While Indians did not seem to have much inclination to exchange their culture for the Euro-American, many Euro-Americans appeared more than willing to become Indians at this time:
When an Indian child has been brought up among us, taught our language and habituated to our customs, yet if he goes to see his relations and makes one Indian Ramble with them, there is no perswading him ever to return. And that this is not natural [only to Indians], but as men, is plain from this, that when white persons of either sex have been taken prisoners young by the Indians, and lived awhile among them, tho' ransomed by their Friends, and treated with all imaginable tenderness to prevail with them to stay among the English, yet within a Short time they become disgusted with our manner of Life, and the care and pains that are necessary to support it, and take the first good Opportunity of escaping again into the Woods, from whence there is no reclaiming them.
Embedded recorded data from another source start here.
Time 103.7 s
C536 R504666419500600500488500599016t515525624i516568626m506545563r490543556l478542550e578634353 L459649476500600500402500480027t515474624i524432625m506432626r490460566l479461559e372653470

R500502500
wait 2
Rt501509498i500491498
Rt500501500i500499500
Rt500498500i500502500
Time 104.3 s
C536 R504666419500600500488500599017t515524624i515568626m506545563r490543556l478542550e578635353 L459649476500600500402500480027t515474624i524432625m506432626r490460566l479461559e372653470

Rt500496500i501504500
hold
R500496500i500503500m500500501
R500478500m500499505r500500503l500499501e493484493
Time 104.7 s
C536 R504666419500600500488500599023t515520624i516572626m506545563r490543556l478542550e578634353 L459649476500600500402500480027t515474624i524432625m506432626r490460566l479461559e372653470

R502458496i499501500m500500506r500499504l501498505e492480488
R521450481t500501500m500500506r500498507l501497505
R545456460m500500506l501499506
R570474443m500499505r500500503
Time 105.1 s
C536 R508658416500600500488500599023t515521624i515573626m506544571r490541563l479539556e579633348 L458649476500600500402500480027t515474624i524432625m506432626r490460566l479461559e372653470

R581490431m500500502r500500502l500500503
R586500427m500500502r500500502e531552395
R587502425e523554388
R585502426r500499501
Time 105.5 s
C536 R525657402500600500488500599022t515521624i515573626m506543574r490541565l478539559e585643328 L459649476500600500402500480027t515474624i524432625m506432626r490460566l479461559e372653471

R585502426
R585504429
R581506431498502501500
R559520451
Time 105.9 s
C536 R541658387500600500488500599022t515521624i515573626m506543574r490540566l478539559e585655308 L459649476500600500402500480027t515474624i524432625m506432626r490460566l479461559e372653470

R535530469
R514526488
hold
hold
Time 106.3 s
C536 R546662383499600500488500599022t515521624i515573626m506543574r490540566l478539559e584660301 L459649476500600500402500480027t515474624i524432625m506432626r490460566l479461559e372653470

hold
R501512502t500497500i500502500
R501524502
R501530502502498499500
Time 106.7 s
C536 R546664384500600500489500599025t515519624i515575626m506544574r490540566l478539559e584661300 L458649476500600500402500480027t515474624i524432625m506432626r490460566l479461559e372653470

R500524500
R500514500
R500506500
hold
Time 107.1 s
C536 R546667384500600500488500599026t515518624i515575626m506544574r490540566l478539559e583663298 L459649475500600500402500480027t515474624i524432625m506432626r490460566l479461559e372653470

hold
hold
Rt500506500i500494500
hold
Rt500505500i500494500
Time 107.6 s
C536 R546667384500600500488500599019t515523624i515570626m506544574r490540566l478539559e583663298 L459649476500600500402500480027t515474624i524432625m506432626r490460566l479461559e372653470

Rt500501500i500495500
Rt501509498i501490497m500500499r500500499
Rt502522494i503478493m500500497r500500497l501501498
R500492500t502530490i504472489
Franklin followed with an example. He had heard of a person who had been "reclaimed" from the Indians and returned to a sizable estate. Tired of the care needed to maintain such a style of life, he had turned it over to his younger brother and, taking only a rifle and a matchcoat, "took his way again to the Wilderness." Franklin used this story to illustrate his point that "No European who has tasted Savage Life can afterwards bear to live in our societies." Such societies, wrote Franklin, provided their members with greater opportunities for happiness than European cultures. Continuing, he said:
The Care and Labour of providing for Artificial and fashionable Wants, the sight of so many Rich wallowing in superfluous plenty, whereby so many are kept poor and distress'd for Want, the Insolence of Office . . . the restraints of Custom, all contrive to disgust them with what we call civil Society.